Finn McRedmond wrote, “Two new studies show that, in different ways, Sweden seems to have escaped the most harmful secondary impacts that other countries showed.”

The Western nation which produced the best response is Japan. It has a single, dominant Western culture. In the one-year period from March 2020 to March 2021, the number of excess death in Japan is negative.

Exhibiting a high rate of excess deaths, the United States produced a much worse response to the pandemic than either Sweden or Japan.

By 2040, the United States will cease being a Western nation, due to open borders. By 2040, most Americans will reject Western culture, and Hispanic culture will dominate. In California, most residents already reject Western culture, and Hispanic culture dominates.

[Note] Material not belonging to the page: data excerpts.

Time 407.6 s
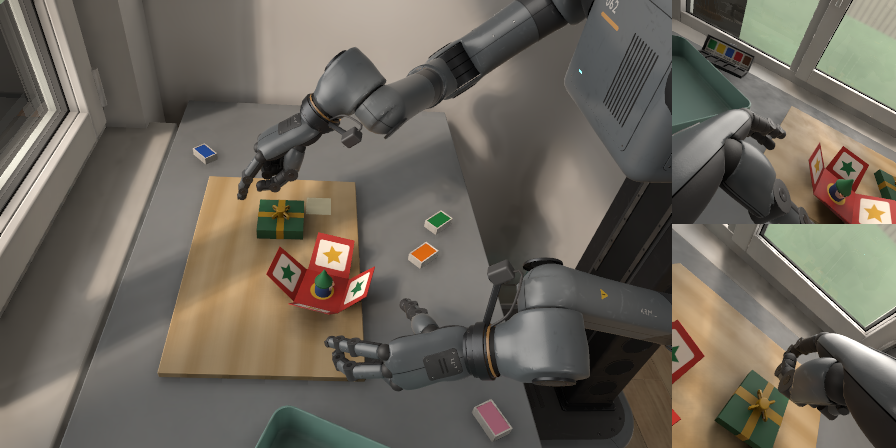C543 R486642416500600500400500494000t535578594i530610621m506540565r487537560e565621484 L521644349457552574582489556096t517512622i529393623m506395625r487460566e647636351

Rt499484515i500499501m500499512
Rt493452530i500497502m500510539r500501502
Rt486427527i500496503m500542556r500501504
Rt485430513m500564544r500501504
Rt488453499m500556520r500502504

The non-Western cultures in the United States severely damaged its response to the pandemic. For decades, the supporters of open borders have claimed that multicultural diversity (fueled by legal or illegal immigration) makes American organizations and processes superior to the organizations and processes in nations like Japan. The pandemic has proven that this claim is a lie.

Hispanic culture is extremely damaging to American society.

Get more info about this issue.

Jim Stanton
Jim Stanton
1 year ago
Reply to  M. M.

The Western culture response WAS the problem. The groups who didn’t tow the line here in the US were right all along. Most people who towed the Western culture response were and are sheep. Swedens response was just an inconvenient truth to the Globalist agenda which WAS the response of most Western nations.